A few days ago, Aio Technology released a teardown video of the Mate 40 Pro. Yesterday, they released a teardown video of the Mate 40 RS and compared the two phones’ internal structures. From this, we can see the hardware improvements of the Mate 40 RS.
First, heat the back cover for about 3 minutes, then use a suction cup and a pry tool to remove the back cover. It is worth mentioning that the back cover weighs 40 grams.
The Mate 40 RS still uses a three-stage design. Its middle and lower parts are almost the same as the Mate 40 Pro, only the upper part is different.
Then, remove the screws securing the motherboard cover and peel off the tape at the bottom. This motherboard cover integrates an NFC induction coil, a wireless charging module, and an infrared temperature sensor.

Then remove all screws, disconnect all cables from the motherboard, and remove the camera module and the motherboard.
To install the camera, the middle of the motherboard is completely hollowed out. Then remove the metal shield on the motherboard.
We found the HiSilicon logo on this ROM chip, indicating that it was developed by Huawei. Previously, a blogger tested that the read and write performance of the Huawei Mate 40 Pro can reach about twice the speed of UFS 3.1.

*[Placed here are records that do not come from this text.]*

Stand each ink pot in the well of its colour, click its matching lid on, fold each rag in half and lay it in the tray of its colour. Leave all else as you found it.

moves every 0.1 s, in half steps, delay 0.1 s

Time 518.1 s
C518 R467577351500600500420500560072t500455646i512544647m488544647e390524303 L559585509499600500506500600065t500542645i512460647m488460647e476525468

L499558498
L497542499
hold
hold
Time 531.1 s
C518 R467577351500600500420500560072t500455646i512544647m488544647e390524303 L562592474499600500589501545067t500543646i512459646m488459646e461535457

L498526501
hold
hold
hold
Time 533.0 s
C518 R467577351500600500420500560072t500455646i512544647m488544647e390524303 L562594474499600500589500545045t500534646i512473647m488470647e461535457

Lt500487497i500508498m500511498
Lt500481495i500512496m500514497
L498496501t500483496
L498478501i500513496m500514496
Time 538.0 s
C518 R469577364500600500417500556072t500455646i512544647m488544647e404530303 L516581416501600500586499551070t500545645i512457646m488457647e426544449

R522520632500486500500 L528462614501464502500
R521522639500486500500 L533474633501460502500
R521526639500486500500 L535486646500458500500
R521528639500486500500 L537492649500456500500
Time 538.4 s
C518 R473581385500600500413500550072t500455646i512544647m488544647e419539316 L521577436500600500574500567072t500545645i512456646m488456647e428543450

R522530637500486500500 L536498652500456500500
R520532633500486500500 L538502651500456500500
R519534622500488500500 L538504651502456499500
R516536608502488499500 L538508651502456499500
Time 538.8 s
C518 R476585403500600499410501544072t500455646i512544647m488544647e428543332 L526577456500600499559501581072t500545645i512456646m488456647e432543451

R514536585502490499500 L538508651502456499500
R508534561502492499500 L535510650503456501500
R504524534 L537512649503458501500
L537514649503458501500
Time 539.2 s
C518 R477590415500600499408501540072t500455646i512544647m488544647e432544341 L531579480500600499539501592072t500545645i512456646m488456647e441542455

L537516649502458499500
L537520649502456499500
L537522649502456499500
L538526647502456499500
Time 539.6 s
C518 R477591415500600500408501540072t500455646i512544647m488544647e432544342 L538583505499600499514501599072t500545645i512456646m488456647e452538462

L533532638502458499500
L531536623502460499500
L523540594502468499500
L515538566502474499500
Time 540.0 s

According to reports, the Huawei Mate 40 Pro and above models use HiSilicon’s self-developed SFS 1.0 ROM. Compared with UFS 3.1, the random read and write speeds are almost doubled. Currently, the average sequential read speed of UFS 3.1 is about 1800 MB/s, the sequential write speed is about 700 MB/s, and the random write speed is about 200-300 MB/s.
In the latest Huawei Mate 40 Pro benchmark, we found that the phone has a sequential read speed of 1966 MB/s, a sequential write speed of 1280 MB/s, a random read speed of 383 MB/s, and a random write speed of 548 MB/s. Its random write speed is twice that of UFS 3.1.
SFS is a new type of flash memory developed by Huawei. However, because Huawei rarely mentions this new flash memory technology and has never promoted it at mobile phone conferences, we currently know very little about it.